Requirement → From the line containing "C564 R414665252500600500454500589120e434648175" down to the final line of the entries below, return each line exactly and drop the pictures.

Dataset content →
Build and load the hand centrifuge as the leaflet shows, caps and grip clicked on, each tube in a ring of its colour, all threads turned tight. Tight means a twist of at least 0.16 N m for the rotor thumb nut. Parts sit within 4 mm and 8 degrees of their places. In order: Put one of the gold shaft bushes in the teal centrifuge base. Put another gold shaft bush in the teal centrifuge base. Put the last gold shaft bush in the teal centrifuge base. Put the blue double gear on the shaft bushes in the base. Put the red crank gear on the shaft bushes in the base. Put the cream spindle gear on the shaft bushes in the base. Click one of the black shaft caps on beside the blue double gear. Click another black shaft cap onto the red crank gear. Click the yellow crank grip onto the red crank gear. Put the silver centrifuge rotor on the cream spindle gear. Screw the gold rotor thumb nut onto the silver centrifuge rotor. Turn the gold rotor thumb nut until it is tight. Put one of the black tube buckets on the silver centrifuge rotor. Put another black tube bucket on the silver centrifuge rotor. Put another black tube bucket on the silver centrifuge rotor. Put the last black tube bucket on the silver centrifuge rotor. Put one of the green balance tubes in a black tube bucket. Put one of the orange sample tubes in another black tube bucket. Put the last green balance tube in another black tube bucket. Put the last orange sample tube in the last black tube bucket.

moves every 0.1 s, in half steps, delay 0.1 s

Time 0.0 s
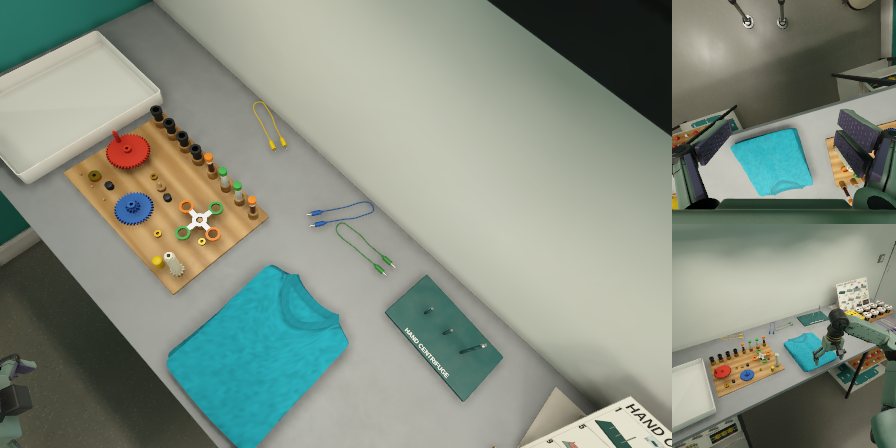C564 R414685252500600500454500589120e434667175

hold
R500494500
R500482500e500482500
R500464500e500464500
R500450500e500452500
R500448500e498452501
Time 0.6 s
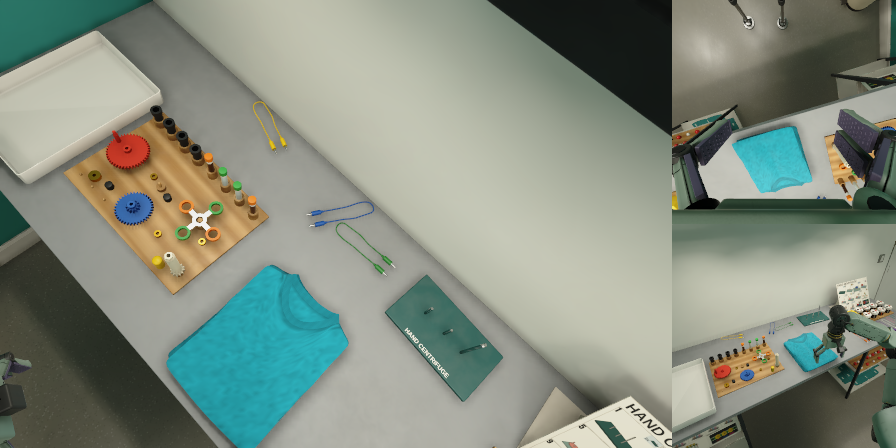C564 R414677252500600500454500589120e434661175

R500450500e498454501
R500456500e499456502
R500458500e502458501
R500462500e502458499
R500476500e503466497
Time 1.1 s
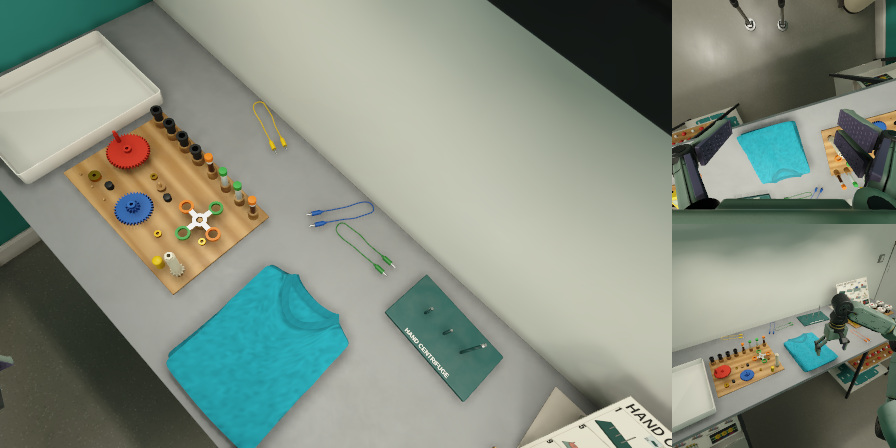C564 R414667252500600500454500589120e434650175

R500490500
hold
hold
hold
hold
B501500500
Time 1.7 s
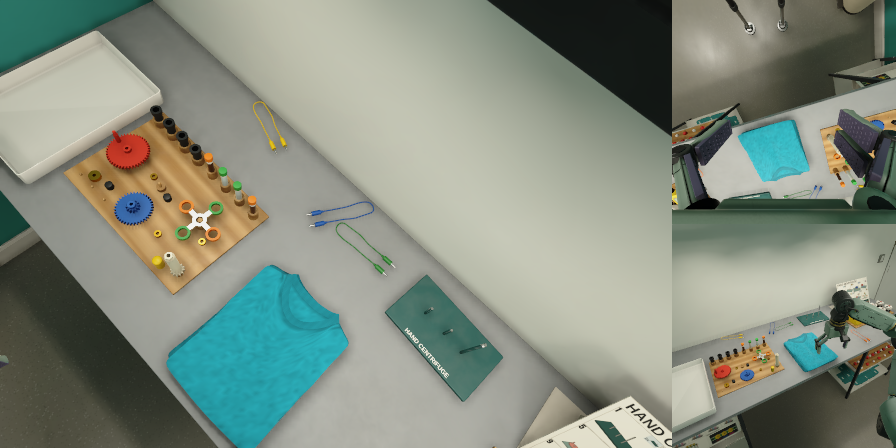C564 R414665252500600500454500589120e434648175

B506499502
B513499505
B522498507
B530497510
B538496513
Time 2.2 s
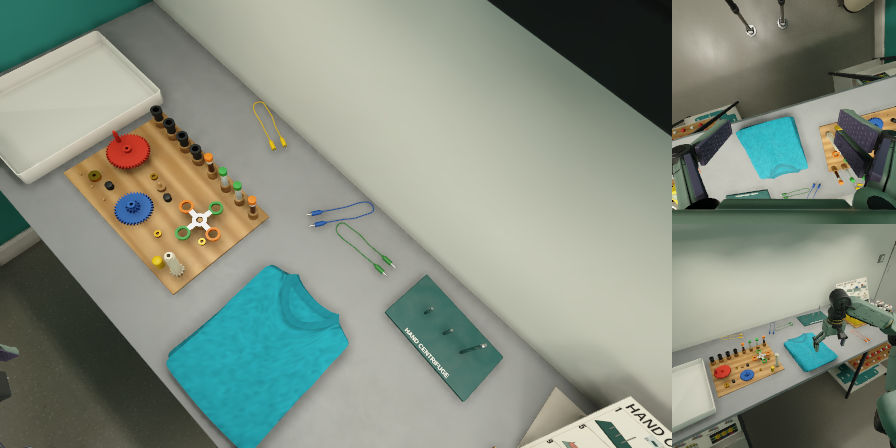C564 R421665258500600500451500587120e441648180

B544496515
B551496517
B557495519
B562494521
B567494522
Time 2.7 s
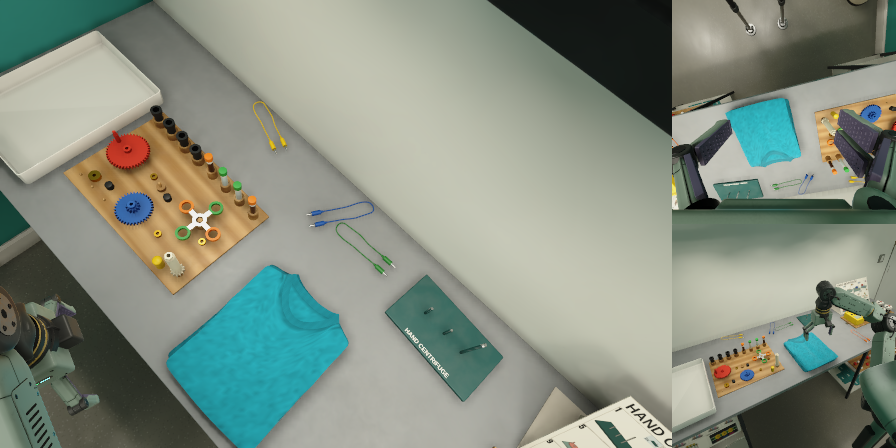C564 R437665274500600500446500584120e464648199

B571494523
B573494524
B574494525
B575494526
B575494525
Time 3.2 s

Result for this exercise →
C564 R414665252500600500454500589120e434648175

B506499502
B513499505
B522498507
B530497510
B538496513
Time 2.2 s
C564 R421665258500600500451500587120e441648180

B544496515
B551496517
B557495519
B562494521
B567494522
Time 2.7 s
C564 R437665274500600500446500584120e464648199

B571494523
B573494524
B574494525
B575494526
B575494525
Time 3.2 s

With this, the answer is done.